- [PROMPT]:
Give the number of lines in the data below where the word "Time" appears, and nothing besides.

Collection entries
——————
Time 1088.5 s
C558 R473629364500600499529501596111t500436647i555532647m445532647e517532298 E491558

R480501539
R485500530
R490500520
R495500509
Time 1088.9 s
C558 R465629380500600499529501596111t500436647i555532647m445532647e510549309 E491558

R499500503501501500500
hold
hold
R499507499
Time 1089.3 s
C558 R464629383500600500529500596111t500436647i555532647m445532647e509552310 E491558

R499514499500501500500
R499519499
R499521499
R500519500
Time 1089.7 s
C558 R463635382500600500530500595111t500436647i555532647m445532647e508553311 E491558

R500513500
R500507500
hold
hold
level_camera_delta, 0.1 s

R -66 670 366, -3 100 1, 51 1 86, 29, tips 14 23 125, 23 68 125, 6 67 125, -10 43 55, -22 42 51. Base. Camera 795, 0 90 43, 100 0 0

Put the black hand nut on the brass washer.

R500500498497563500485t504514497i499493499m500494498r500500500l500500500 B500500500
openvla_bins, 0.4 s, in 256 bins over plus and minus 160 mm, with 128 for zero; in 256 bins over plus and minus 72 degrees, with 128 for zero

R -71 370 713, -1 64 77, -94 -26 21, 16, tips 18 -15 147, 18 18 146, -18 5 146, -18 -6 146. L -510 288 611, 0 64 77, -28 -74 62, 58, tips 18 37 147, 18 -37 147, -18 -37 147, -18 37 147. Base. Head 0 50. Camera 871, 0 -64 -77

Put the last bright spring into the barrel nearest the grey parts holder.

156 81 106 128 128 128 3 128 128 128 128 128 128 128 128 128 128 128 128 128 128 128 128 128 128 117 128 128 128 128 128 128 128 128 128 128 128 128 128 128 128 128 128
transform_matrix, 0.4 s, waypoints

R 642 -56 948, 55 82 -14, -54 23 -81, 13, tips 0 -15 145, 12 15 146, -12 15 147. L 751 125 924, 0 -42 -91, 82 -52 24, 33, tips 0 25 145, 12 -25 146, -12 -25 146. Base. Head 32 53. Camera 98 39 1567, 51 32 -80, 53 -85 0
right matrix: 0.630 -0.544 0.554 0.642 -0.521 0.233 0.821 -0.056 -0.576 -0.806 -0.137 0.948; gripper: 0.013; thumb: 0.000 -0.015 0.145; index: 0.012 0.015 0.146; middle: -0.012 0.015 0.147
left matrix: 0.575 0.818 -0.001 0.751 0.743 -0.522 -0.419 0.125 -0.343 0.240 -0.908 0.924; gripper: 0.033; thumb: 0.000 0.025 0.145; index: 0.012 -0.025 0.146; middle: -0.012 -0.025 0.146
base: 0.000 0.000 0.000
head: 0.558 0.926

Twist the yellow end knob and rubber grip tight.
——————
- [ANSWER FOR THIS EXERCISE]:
4